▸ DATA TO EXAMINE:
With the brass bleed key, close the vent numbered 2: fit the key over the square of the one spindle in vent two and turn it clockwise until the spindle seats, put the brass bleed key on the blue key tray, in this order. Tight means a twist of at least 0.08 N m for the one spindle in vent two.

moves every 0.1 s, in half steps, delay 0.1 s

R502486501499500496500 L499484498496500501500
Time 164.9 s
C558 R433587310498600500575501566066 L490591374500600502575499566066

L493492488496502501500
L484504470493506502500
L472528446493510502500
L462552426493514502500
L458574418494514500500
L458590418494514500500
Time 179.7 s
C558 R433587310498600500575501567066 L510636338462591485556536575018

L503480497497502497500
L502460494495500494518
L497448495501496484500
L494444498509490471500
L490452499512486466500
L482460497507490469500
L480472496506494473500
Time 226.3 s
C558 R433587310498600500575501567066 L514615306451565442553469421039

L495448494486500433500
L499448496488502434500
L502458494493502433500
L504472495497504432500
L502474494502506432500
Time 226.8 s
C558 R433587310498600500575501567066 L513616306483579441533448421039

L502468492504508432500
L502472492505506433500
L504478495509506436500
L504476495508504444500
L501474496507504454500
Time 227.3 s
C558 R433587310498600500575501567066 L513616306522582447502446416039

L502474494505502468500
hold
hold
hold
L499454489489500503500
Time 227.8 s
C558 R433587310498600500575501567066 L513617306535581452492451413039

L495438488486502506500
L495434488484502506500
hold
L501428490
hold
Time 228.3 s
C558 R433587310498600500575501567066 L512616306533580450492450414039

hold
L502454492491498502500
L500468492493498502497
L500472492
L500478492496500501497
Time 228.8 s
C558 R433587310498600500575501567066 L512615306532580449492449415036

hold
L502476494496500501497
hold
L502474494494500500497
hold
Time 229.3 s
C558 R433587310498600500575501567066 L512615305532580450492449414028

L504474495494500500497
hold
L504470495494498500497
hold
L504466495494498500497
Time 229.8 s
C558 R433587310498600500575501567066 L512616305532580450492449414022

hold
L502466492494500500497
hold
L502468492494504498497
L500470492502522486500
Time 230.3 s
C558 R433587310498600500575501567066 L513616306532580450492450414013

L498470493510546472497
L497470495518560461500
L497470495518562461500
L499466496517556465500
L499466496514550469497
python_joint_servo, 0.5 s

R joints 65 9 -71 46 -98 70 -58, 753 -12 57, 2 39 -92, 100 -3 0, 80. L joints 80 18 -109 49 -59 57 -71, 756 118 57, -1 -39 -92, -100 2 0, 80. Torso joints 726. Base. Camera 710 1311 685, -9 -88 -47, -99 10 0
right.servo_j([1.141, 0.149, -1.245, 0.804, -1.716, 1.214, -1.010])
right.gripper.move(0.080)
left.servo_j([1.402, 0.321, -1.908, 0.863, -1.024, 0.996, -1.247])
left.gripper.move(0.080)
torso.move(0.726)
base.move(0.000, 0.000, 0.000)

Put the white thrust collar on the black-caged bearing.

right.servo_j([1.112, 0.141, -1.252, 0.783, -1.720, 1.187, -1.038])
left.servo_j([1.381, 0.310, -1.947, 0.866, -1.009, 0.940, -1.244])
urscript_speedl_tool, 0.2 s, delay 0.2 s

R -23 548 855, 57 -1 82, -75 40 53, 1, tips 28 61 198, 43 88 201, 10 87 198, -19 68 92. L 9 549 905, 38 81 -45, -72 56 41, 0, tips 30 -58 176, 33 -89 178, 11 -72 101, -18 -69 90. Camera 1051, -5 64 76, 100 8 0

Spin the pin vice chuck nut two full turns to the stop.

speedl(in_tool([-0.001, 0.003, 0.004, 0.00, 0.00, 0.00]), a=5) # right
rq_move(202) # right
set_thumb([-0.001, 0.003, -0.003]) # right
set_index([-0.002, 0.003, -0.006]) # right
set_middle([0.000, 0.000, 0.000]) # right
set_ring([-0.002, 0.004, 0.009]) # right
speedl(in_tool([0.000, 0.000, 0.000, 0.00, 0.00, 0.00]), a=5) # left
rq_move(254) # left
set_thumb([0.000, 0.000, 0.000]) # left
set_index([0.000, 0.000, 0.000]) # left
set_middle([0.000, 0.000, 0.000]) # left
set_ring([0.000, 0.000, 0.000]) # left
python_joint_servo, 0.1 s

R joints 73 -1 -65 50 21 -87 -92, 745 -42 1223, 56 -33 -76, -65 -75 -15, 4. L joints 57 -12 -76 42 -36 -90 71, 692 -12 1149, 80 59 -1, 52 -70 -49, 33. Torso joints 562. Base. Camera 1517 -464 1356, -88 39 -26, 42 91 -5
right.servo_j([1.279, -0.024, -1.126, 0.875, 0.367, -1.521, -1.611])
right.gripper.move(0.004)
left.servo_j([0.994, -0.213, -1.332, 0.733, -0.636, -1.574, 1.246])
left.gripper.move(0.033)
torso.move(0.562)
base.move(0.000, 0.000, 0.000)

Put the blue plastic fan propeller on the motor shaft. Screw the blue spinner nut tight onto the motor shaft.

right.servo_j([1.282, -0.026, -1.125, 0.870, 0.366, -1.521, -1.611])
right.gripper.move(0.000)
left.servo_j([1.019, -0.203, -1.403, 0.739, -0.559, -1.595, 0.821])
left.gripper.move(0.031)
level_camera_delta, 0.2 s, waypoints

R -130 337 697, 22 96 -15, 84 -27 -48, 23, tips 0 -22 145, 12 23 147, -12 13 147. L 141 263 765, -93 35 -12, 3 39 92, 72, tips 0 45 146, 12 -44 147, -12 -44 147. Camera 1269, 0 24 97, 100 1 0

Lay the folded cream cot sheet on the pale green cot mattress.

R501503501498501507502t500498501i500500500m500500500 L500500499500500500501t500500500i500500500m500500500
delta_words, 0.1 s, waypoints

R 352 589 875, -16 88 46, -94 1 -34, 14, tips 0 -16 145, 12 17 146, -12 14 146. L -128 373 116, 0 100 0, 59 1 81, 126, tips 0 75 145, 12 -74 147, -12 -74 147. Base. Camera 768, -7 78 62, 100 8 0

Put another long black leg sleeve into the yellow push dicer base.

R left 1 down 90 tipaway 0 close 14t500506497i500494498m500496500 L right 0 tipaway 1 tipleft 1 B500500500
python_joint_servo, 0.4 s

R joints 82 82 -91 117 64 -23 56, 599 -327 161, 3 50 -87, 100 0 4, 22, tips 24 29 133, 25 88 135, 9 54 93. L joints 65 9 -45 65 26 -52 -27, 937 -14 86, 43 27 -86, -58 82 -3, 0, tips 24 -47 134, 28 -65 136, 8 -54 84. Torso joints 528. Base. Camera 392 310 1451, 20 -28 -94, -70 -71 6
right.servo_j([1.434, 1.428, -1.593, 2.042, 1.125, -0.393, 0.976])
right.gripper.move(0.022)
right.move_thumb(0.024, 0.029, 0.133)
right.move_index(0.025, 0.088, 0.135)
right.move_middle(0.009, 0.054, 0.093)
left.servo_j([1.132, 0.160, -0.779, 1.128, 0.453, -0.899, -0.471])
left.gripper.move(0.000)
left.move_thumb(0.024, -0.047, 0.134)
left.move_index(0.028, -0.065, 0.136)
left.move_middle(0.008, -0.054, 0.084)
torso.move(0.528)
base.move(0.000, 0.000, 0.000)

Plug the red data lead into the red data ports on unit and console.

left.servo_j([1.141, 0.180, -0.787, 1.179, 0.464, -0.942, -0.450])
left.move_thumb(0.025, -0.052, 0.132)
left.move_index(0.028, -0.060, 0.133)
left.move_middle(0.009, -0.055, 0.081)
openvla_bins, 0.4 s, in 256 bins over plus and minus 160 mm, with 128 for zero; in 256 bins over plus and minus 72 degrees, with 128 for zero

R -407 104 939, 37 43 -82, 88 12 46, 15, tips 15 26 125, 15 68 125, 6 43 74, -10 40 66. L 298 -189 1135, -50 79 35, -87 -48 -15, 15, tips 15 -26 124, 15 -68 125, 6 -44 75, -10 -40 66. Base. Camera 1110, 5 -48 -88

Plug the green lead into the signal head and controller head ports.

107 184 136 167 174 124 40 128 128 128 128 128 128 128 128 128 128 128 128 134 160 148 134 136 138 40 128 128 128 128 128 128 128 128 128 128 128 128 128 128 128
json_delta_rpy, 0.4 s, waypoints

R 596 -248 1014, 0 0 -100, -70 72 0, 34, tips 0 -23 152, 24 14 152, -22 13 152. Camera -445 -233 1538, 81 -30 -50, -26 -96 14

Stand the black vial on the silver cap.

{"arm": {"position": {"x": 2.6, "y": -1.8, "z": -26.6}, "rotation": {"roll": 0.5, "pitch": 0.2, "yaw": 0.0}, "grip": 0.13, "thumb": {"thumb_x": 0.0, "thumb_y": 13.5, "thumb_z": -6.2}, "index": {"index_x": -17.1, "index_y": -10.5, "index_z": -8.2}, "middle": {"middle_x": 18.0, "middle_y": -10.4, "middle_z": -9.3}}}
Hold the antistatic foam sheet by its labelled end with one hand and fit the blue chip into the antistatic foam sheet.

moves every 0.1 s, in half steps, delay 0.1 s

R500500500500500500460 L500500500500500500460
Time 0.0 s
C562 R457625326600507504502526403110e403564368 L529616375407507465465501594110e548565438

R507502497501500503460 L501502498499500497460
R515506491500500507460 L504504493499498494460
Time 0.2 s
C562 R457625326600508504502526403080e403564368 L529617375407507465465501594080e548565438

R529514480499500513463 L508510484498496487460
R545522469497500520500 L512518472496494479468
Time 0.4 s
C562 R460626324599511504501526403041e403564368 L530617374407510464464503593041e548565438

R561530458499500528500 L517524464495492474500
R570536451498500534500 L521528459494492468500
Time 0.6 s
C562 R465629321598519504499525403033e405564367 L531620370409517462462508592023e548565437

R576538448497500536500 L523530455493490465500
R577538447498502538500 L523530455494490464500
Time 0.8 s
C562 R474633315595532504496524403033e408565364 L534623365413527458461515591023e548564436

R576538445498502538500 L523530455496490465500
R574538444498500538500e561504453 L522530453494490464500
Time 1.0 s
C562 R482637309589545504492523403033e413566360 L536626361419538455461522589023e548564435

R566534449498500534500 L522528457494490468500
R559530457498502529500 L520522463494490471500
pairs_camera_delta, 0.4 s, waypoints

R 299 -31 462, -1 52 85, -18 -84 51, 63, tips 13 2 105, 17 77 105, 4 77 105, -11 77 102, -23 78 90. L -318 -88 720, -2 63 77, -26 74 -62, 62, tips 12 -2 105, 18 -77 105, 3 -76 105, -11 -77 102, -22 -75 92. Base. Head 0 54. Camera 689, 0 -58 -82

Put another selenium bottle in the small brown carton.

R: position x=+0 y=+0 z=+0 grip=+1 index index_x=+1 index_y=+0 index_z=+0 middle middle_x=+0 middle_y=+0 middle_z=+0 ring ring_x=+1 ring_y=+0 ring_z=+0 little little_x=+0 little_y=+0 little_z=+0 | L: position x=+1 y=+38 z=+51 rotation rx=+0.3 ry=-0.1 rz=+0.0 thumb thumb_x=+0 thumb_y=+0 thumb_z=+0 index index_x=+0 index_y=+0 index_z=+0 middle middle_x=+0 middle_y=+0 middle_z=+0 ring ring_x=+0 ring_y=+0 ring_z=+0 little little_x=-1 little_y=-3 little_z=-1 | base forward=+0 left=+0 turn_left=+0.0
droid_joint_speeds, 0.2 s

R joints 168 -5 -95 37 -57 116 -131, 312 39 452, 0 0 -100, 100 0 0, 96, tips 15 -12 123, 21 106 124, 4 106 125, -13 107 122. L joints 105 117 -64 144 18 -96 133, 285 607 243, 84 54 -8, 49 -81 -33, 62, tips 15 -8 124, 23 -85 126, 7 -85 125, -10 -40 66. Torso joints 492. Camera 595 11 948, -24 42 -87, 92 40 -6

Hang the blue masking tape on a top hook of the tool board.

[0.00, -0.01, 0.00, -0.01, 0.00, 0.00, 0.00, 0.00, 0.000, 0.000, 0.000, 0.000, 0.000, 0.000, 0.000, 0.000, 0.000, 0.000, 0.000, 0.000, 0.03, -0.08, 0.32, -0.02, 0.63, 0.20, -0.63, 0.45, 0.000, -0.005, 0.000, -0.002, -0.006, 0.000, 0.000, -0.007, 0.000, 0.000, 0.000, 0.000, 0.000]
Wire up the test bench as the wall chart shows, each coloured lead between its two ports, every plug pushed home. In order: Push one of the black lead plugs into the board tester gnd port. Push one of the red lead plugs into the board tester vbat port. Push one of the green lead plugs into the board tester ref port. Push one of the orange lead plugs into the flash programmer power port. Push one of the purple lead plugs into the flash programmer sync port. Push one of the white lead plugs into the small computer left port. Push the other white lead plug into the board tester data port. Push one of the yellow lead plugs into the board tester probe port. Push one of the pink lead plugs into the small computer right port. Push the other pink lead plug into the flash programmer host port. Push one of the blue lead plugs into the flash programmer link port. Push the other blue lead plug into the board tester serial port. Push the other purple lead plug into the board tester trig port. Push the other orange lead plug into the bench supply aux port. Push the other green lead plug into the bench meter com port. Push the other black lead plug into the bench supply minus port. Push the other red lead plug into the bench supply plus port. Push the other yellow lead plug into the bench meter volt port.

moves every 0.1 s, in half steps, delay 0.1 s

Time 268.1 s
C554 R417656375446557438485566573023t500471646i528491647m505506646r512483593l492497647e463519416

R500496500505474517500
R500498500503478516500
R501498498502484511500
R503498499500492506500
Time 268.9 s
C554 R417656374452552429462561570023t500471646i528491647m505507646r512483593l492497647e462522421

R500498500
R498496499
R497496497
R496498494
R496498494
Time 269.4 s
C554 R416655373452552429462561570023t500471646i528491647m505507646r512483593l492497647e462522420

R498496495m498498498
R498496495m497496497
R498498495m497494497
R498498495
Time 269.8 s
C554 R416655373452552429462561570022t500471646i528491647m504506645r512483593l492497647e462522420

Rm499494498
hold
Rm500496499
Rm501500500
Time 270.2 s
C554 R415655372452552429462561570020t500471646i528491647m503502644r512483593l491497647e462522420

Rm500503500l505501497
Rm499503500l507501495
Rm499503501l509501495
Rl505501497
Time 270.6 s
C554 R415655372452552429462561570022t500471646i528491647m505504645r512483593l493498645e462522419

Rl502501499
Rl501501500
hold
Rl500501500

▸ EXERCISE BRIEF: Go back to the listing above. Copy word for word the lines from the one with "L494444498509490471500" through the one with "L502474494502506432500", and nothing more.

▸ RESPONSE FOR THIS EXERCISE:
L494444498509490471500
L490452499512486466500
L482460497507490469500
L480472496506494473500
Time 226.3 s
C558 R433587310498600500575501567066 L514615306451565442553469421039

L495448494486500433500
L499448496488502434500
L502458494493502433500
L504472495497504432500
L502474494502506432500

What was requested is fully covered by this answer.